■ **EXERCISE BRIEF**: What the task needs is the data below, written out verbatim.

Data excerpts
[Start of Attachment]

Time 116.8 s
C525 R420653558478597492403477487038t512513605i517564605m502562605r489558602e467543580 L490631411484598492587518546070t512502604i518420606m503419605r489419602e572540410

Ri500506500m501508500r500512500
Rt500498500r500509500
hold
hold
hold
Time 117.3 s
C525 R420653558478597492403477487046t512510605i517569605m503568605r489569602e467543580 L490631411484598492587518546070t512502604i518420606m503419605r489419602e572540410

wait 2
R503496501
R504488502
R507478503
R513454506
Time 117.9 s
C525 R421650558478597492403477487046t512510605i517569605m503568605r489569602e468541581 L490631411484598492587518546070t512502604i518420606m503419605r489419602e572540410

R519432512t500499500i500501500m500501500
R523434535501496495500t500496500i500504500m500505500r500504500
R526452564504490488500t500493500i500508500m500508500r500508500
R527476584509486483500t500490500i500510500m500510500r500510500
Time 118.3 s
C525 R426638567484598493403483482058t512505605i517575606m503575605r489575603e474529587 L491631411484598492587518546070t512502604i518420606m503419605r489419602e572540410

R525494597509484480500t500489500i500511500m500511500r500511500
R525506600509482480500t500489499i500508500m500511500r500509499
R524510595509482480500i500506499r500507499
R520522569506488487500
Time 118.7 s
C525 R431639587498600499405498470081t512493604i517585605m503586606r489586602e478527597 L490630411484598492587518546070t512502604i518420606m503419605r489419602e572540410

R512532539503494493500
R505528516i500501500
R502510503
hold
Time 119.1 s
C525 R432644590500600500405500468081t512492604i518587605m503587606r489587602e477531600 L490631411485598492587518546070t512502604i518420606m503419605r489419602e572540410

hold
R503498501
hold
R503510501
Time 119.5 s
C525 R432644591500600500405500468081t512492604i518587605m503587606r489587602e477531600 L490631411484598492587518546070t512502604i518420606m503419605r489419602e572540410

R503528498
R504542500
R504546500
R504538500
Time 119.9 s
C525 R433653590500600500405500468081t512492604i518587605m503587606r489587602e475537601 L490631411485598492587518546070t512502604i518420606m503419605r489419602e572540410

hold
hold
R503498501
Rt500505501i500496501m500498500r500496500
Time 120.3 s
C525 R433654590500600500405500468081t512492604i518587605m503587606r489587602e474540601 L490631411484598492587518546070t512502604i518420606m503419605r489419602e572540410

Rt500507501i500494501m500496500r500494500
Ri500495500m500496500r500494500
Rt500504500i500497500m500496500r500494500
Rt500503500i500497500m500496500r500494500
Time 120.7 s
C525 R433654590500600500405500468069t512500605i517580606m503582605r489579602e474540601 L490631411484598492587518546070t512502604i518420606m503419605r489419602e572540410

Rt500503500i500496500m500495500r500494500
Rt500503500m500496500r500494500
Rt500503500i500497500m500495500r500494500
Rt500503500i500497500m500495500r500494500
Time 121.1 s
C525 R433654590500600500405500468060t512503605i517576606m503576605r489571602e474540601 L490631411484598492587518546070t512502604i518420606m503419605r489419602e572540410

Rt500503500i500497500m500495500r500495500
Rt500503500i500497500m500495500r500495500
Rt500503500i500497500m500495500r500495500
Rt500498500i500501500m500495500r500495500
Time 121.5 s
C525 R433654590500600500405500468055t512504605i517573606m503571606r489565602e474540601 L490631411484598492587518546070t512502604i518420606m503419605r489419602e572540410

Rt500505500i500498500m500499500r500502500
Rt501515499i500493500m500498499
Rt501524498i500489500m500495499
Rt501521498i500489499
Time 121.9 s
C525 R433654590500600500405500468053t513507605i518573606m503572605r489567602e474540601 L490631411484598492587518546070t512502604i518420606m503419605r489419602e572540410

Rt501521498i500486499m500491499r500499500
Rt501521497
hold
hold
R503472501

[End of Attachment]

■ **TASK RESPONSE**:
Time 116.8 s
C525 R420653558478597492403477487038t512513605i517564605m502562605r489558602e467543580 L490631411484598492587518546070t512502604i518420606m503419605r489419602e572540410

Ri500506500m501508500r500512500
Rt500498500r500509500
hold
hold
hold
Time 117.3 s
C525 R420653558478597492403477487046t512510605i517569605m503568605r489569602e467543580 L490631411484598492587518546070t512502604i518420606m503419605r489419602e572540410

wait 2
R503496501
R504488502
R507478503
R513454506
Time 117.9 s
C525 R421650558478597492403477487046t512510605i517569605m503568605r489569602e468541581 L490631411484598492587518546070t512502604i518420606m503419605r489419602e572540410

R519432512t500499500i500501500m500501500
R523434535501496495500t500496500i500504500m500505500r500504500
R526452564504490488500t500493500i500508500m500508500r500508500
R527476584509486483500t500490500i500510500m500510500r500510500
Time 118.3 s
C525 R426638567484598493403483482058t512505605i517575606m503575605r489575603e474529587 L491631411484598492587518546070t512502604i518420606m503419605r489419602e572540410

R525494597509484480500t500489500i500511500m500511500r500511500
R525506600509482480500t500489499i500508500m500511500r500509499
R524510595509482480500i500506499r500507499
R520522569506488487500
Time 118.7 s
C525 R431639587498600499405498470081t512493604i517585605m503586606r489586602e478527597 L490630411484598492587518546070t512502604i518420606m503419605r489419602e572540410

R512532539503494493500
R505528516i500501500
R502510503
hold
Time 119.1 s
C525 R432644590500600500405500468081t512492604i518587605m503587606r489587602e477531600 L490631411485598492587518546070t512502604i518420606m503419605r489419602e572540410

hold
R503498501
hold
R503510501
Time 119.5 s
C525 R432644591500600500405500468081t512492604i518587605m503587606r489587602e477531600 L490631411484598492587518546070t512502604i518420606m503419605r489419602e572540410

R503528498
R504542500
R504546500
R504538500
Time 119.9 s
C525 R433653590500600500405500468081t512492604i518587605m503587606r489587602e475537601 L490631411485598492587518546070t512502604i518420606m503419605r489419602e572540410

hold
hold
R503498501
Rt500505501i500496501m500498500r500496500
Time 120.3 s
C525 R433654590500600500405500468081t512492604i518587605m503587606r489587602e474540601 L490631411484598492587518546070t512502604i518420606m503419605r489419602e572540410

Rt500507501i500494501m500496500r500494500
Ri500495500m500496500r500494500
Rt500504500i500497500m500496500r500494500
Rt500503500i500497500m500496500r500494500
Time 120.7 s
C525 R433654590500600500405500468069t512500605i517580606m503582605r489579602e474540601 L490631411484598492587518546070t512502604i518420606m503419605r489419602e572540410

Rt500503500i500496500m500495500r500494500
Rt500503500m500496500r500494500
Rt500503500i500497500m500495500r500494500
Rt500503500i500497500m500495500r500494500
Time 121.1 s
C525 R433654590500600500405500468060t512503605i517576606m503576605r489571602e474540601 L490631411484598492587518546070t512502604i518420606m503419605r489419602e572540410

Rt500503500i500497500m500495500r500495500
Rt500503500i500497500m500495500r500495500
Rt500503500i500497500m500495500r500495500
Rt500498500i500501500m500495500r500495500
Time 121.5 s
C525 R433654590500600500405500468055t512504605i517573606m503571606r489565602e474540601 L490631411484598492587518546070t512502604i518420606m503419605r489419602e572540410

Rt500505500i500498500m500499500r500502500
Rt501515499i500493500m500498499
Rt501524498i500489500m500495499
Rt501521498i500489499
Time 121.9 s
C525 R433654590500600500405500468053t513507605i518573606m503572605r489567602e474540601 L490631411484598492587518546070t512502604i518420606m503419605r489419602e572540410

Rt501521498i500486499m500491499r500499500
Rt501521497
hold
hold
R503472501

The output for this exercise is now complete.